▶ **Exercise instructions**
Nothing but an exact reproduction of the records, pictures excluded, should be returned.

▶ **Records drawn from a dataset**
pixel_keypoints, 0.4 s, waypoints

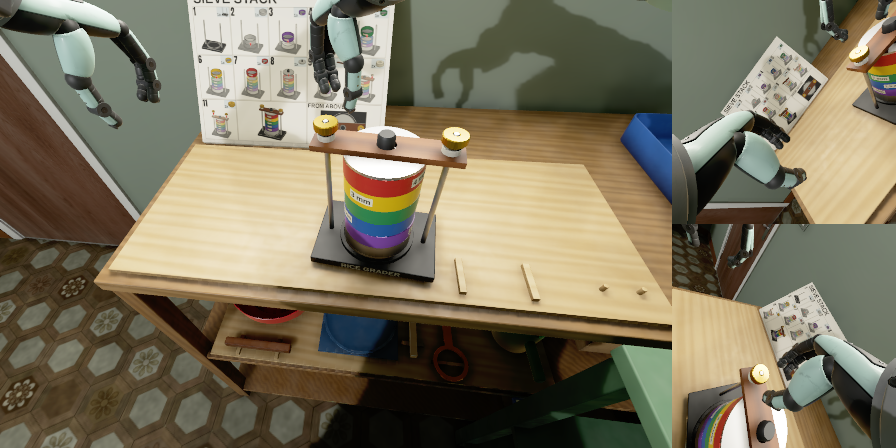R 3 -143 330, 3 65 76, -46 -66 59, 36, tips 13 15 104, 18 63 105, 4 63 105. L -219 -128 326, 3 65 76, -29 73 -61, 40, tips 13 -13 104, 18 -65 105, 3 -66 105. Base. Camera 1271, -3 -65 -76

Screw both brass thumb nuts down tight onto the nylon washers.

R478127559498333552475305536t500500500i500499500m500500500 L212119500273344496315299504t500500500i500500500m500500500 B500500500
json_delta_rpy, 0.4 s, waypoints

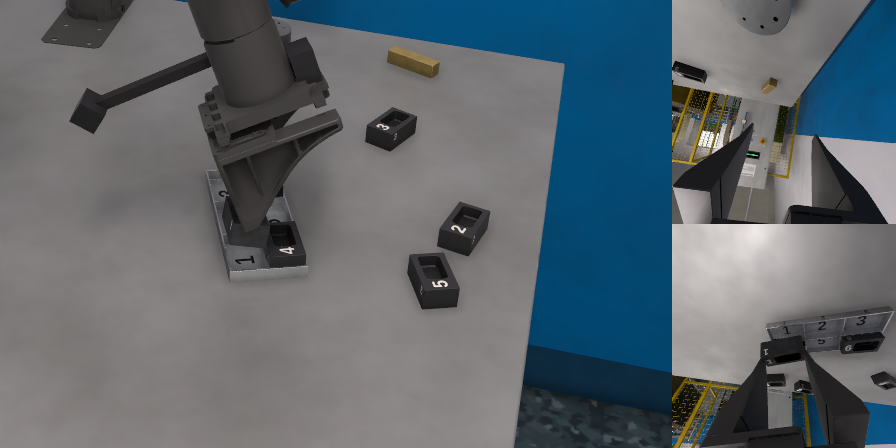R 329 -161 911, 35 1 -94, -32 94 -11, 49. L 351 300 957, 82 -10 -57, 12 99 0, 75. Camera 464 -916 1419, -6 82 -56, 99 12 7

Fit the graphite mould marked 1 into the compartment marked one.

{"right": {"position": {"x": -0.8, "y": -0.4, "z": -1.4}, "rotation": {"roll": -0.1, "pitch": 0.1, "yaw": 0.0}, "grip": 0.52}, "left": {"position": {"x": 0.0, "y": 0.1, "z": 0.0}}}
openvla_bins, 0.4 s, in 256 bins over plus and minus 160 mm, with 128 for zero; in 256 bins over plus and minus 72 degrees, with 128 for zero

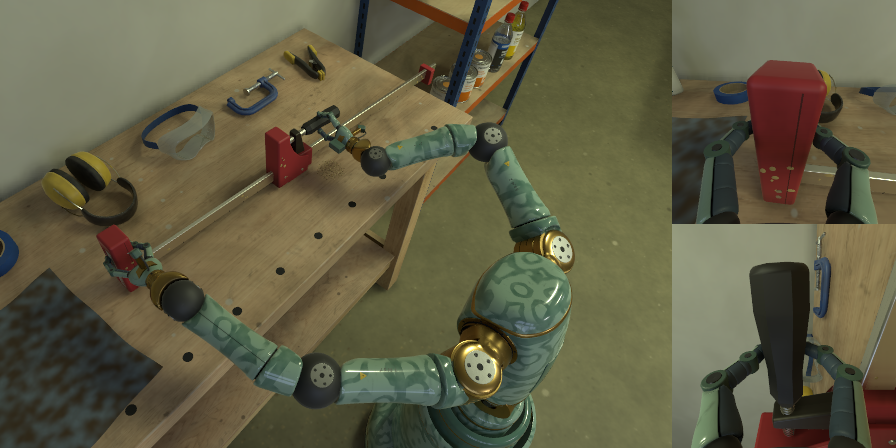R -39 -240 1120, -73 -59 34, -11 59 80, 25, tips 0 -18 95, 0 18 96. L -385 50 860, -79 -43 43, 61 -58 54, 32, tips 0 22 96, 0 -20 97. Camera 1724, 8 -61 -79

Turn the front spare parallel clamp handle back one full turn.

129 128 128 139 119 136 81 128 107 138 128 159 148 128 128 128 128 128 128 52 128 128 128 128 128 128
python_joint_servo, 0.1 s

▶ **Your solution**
pixel_keypoints, 0.4 s, waypoints

R 3 -143 330, 3 65 76, -46 -66 59, 36, tips 13 15 104, 18 63 105, 4 63 105. L -219 -128 326, 3 65 76, -29 73 -61, 40, tips 13 -13 104, 18 -65 105, 3 -66 105. Base. Camera 1271, -3 -65 -76

Screw both brass thumb nuts down tight onto the nylon washers.

R478127559498333552475305536t500500500i500499500m500500500 L212119500273344496315299504t500500500i500500500m500500500 B500500500
json_delta_rpy, 0.4 s, waypoints

R 329 -161 911, 35 1 -94, -32 94 -11, 49. L 351 300 957, 82 -10 -57, 12 99 0, 75. Camera 464 -916 1419, -6 82 -56, 99 12 7

Fit the graphite mould marked 1 into the compartment marked one.

{"right": {"position": {"x": -0.8, "y": -0.4, "z": -1.4}, "rotation": {"roll": -0.1, "pitch": 0.1, "yaw": 0.0}, "grip": 0.52}, "left": {"position": {"x": 0.0, "y": 0.1, "z": 0.0}}}
openvla_bins, 0.4 s, in 256 bins over plus and minus 160 mm, with 128 for zero; in 256 bins over plus and minus 72 degrees, with 128 for zero

R -39 -240 1120, -73 -59 34, -11 59 80, 25, tips 0 -18 95, 0 18 96. L -385 50 860, -79 -43 43, 61 -58 54, 32, tips 0 22 96, 0 -20 97. Camera 1724, 8 -61 -79

Turn the front spare parallel clamp handle back one full turn.

129 128 128 139 119 136 81 128 107 138 128 159 148 128 128 128 128 128 128 52 128 128 128 128 128 128
python_joint_servo, 0.1 s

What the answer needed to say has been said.